The radiofrequency switches developed by the researchers are based on memristors, two-terminal electronic devices that can change their electrical resistance after being subjected to carefully tailored electrical stress. Memristors essentially act as switches, toggling on-demand between an OFF (i.e., with high resistance blocking the current flow) and ON (i.e., with low resistance allowing current to flow) state.
“RF data transmission switches for millimeter wave (mmWave) applications are a fundamental building block in modern wireless transceivers covering 5G and 6G communication bands,” Mario Lanza, leading author of the paper, told Tech Xplore.
“The concept of their functionality is rather straightforward: they switch between (i) blocking a high-frequency signal from different sections of a circuit (isolation), and (ii) transmitting it with the least power loss possible. As simple as this may sound, it is actually very challenging, particularly as wideband communication standards are being pushed to higher frequencies (beyond hundreds of GHz) to improve data rates for telecommunications.”
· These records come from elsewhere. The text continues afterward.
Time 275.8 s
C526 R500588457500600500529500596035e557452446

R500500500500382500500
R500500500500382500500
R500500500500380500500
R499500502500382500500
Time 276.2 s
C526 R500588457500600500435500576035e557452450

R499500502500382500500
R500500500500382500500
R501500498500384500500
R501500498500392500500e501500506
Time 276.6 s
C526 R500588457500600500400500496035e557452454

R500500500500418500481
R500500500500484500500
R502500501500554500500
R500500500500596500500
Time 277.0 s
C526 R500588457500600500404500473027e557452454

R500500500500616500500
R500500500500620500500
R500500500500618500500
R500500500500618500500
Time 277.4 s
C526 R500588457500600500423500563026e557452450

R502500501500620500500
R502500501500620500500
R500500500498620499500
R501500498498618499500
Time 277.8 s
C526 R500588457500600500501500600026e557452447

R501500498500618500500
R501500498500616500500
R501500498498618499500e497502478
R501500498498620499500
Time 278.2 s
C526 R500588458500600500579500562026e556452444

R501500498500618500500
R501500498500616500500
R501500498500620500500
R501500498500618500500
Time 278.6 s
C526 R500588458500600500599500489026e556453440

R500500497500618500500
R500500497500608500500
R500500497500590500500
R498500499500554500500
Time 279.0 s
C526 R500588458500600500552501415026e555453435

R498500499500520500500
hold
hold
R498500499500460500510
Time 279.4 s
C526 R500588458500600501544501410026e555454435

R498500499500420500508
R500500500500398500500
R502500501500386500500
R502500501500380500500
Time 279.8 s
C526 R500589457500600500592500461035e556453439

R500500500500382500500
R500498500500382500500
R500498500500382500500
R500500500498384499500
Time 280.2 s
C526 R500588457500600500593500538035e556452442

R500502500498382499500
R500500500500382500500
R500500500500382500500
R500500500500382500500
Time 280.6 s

At frequencies over 100 GHz, non-idealities, device parasistics and performance need to be carefully and collectively considered to attain acceptable performances. These needs are addressed by different components within integrated circuits (ICs), including micro-electro-mechanical systems (MEMSs), semiconductor devices like transistors, diodes or varactors, and, more recently, also memristors based on metal-insulator transition materials.
All these components have their unique advantages. However, utilizing them to develop wireless communication solutions that can operate at frequencies beyond 100Gz has so far proved highly challenging.
“Memristors are relatively simple structures, sandwiching an insulating or semiconducting layer between metal electrodes (namely, a capacitor), and capable of persistently switching their electrical resistance through electrical stimuli,” said Dr. Sebastian Pasos, first author of the study.
“Memristors made of single-layer 2D materials—such as hexagonal boron nitride (h-BN) or molybdenum disulfide (MoS2)—have been explored for use as RF switches.”
The application of controlled stress to single-layer 2D material-based memristors prompts the formation and disruption of a conductive metallic filament. This filament results in a very low resistance when the devices are in the ON state, enabling operating frequencies of up to 480 GHz.
While they were found to attain promising operating frequencies, memristive radiofrequency switches based on single-layer 2D materials often come with significant limitations. Most notably, they often exhibit a limited endurance and an unclear yield, which can vary greatly across different devices and cycles.
“The simple series switch architecture typically studied also has limited applicability,” Pazos said. “To sort out the endurance and variability issue, we thought of using multilayered h-BN (instead of monolayer) with which we have experienced a higher yield of memristors in the past. Therefore, we fabricated large arrays of metal/h-BN/metal memristors laid-out on a RF waveguide structure that allows characterizing the devices at high frequencies.”
The multilayer h-BN RF switches developed by Lanza and his colleagues operate via the control of one or multiple conductive filaments across the h-BN. The formation, growth, and progressive disruption of these filaments can be prompted by carefully applying stressing electrical signals to the memristors, in the form of voltage/current pulses.
“Multilayered h-BN fabricated through chemical vapor deposition (CVD) is characterized by a good insulating performance, with relatively low dielectric constant (~4),” Lanza said.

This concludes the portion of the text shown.